The library
Papers, in plain language
The primary sources this wiki is built on. Each entry is the short version: what the paper introduced and why it matters, with a link to read the original. Every link here is a source the wiki actually cites.
- 2013Efficient Estimation of Word Representations in Vector Space (word2vec) ↗
Showed you could learn useful word vectors cheaply at scale, and that the resulting space captures meaning: similar words sit close together, and relationships show up as consistent directions. The seed of modern embeddings.
- 2014Neural Machine Translation by Jointly Learning to Align and Translate ↗
Introduced attention. Instead of squeezing a whole sentence into one fixed vector, the model learns to "soft-search" the source for the parts relevant to each output word. This idea became the core of the transformer three years later.

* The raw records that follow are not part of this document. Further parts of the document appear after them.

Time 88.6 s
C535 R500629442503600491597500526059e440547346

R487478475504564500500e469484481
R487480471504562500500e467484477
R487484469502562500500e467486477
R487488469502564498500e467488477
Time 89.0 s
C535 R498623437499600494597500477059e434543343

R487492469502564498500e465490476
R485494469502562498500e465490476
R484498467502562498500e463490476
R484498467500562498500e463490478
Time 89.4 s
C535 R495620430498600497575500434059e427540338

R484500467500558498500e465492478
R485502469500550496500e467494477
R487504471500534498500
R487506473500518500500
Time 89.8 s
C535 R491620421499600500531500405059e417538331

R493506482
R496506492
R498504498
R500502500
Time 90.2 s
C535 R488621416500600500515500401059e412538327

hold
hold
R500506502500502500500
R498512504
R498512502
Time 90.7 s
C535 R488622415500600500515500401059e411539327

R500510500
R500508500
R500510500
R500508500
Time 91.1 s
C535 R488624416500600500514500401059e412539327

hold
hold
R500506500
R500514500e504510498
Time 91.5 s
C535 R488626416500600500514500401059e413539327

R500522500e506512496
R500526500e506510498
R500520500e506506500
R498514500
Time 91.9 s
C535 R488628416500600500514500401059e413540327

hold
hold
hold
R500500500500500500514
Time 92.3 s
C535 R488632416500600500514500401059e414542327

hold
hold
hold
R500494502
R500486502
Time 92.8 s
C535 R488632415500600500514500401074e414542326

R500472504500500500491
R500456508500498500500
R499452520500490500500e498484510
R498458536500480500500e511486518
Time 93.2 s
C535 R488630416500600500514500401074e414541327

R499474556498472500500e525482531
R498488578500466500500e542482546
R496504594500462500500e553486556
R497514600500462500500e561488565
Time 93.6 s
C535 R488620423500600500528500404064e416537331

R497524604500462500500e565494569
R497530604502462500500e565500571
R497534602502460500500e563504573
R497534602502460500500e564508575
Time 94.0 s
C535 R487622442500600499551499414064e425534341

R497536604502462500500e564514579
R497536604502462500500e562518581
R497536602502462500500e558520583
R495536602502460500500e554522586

- 2017Attention Is All You Need ↗
The transformer. It dropped recurrence entirely and built a model on attention alone, so every token can look at every other in parallel. It trained faster and scaled better than anything before it, and it underlies essentially every modern LLM.
- 2019Sentence-BERT: Sentence Embeddings using Siamese BERT-Networks ↗
Made it practical to embed whole sentences so they can be compared by cosine similarity. Finding the most similar pair in 10,000 sentences dropped from 65 hours to about 5 seconds, which is what made large-scale semantic search feasible.
- 2020Retrieval-Augmented Generation for Knowledge-Intensive NLP Tasks ↗
Coined RAG. It paired a generative model with a searchable index of documents, retrieving relevant passages and conditioning the answer on them. The result was more factual and could draw on knowledge outside the model’s training data.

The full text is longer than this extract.